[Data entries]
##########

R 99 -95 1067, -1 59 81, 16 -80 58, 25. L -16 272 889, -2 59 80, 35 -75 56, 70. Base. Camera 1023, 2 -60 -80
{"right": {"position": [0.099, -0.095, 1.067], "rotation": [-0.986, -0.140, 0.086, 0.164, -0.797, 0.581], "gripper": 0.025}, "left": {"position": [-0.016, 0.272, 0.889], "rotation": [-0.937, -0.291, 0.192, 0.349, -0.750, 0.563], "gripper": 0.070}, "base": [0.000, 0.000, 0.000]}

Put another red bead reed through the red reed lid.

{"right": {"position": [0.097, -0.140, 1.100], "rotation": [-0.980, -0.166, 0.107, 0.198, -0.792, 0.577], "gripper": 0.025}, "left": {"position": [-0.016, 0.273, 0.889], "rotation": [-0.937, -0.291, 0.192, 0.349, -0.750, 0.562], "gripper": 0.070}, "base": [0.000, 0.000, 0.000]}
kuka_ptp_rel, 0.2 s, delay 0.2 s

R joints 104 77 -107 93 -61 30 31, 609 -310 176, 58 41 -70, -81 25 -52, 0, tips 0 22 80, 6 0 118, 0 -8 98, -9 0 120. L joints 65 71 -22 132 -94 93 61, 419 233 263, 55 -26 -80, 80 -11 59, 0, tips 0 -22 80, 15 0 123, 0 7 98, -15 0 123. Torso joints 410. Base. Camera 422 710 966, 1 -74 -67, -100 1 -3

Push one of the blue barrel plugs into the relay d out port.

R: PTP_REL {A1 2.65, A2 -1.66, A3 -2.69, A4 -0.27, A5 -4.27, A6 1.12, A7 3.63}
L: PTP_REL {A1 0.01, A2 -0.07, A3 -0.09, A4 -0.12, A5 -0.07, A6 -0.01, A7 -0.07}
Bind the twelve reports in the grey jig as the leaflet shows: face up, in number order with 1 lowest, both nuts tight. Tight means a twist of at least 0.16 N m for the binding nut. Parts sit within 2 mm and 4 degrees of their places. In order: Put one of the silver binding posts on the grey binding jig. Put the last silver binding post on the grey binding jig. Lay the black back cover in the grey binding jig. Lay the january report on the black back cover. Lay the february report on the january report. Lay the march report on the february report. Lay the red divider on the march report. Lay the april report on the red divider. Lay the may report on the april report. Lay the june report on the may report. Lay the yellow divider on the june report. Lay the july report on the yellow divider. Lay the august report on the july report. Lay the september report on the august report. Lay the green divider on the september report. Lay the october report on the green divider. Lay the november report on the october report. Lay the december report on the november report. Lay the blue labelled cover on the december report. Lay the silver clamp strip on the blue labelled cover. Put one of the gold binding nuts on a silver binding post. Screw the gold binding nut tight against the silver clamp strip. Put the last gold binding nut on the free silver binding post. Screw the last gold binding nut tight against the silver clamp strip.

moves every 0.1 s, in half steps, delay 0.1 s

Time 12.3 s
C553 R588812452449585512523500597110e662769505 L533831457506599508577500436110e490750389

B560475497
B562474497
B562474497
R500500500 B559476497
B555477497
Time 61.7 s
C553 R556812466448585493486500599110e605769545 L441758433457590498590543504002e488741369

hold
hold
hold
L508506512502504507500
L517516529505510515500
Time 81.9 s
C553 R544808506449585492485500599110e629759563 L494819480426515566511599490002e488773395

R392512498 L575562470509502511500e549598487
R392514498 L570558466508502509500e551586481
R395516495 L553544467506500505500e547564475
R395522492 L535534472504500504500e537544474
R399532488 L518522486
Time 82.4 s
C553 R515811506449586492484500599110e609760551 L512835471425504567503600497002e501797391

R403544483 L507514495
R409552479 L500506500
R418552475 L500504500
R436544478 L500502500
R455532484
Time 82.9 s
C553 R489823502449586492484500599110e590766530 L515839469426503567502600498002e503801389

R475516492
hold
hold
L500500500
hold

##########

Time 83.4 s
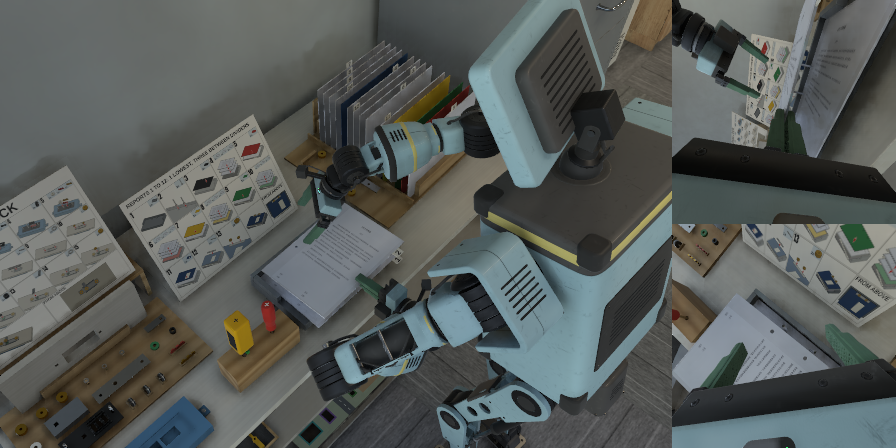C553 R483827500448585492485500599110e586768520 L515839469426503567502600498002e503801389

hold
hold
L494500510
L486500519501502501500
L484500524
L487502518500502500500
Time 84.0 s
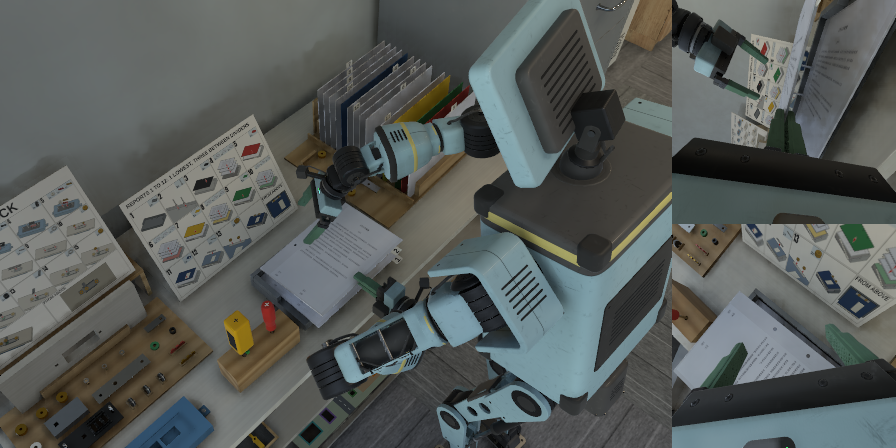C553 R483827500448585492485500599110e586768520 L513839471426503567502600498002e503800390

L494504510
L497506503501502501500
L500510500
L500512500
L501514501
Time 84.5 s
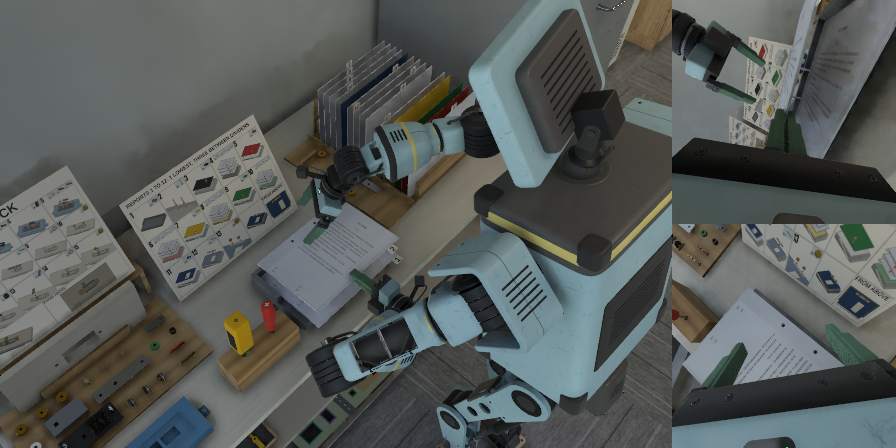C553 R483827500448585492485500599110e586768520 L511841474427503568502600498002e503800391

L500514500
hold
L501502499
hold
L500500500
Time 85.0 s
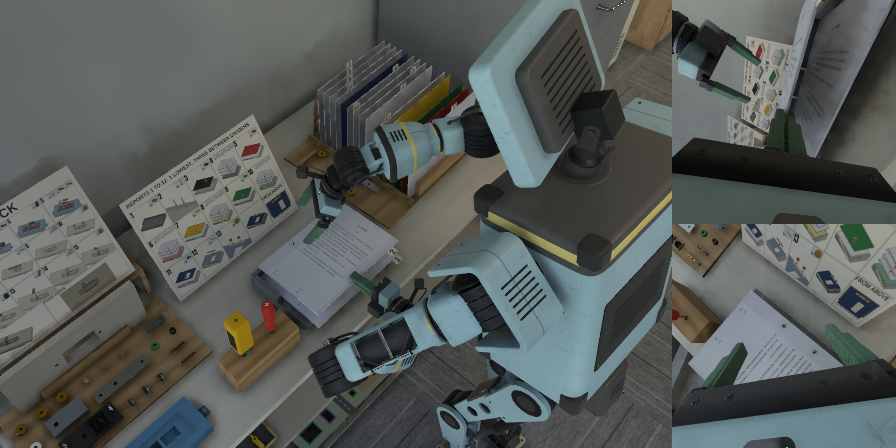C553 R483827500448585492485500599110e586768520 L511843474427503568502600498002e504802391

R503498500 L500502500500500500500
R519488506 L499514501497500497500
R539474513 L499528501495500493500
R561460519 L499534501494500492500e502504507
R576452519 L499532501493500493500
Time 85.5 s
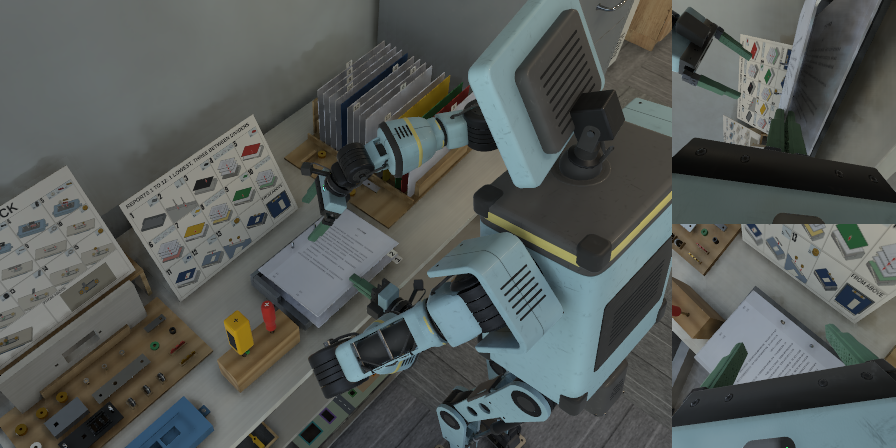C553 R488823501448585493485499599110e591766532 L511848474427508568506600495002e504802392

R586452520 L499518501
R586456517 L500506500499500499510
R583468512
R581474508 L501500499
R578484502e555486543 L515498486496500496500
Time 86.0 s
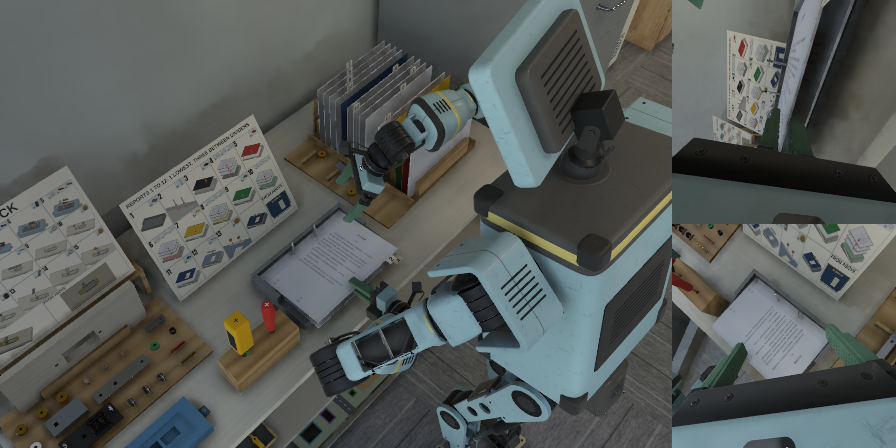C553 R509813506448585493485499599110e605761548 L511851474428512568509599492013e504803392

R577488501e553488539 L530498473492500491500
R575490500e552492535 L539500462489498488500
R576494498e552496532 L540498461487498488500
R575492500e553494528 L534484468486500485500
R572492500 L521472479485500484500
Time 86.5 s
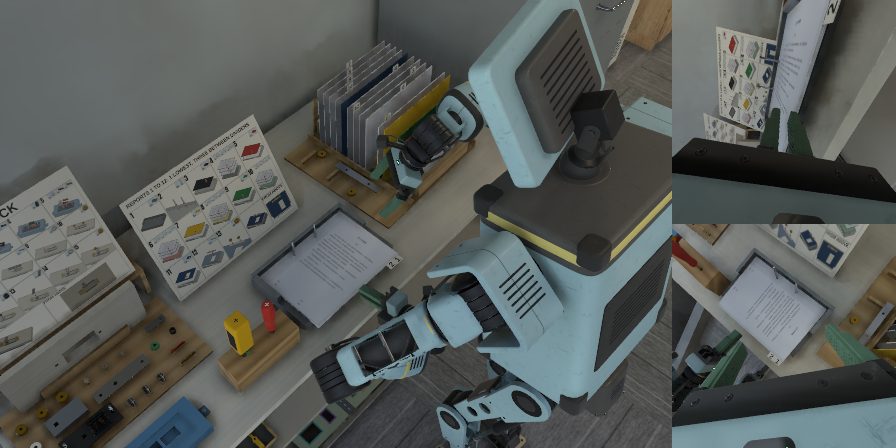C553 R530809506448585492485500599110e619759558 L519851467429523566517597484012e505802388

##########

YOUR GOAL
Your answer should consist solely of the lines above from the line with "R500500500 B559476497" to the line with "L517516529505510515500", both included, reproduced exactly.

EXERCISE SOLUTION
R500500500 B559476497
B555477497
Time 61.7 s
C553 R556812466448585493486500599110e605769545 L441758433457590498590543504002e488741369

hold
hold
hold
L508506512502504507500
L517516529505510515500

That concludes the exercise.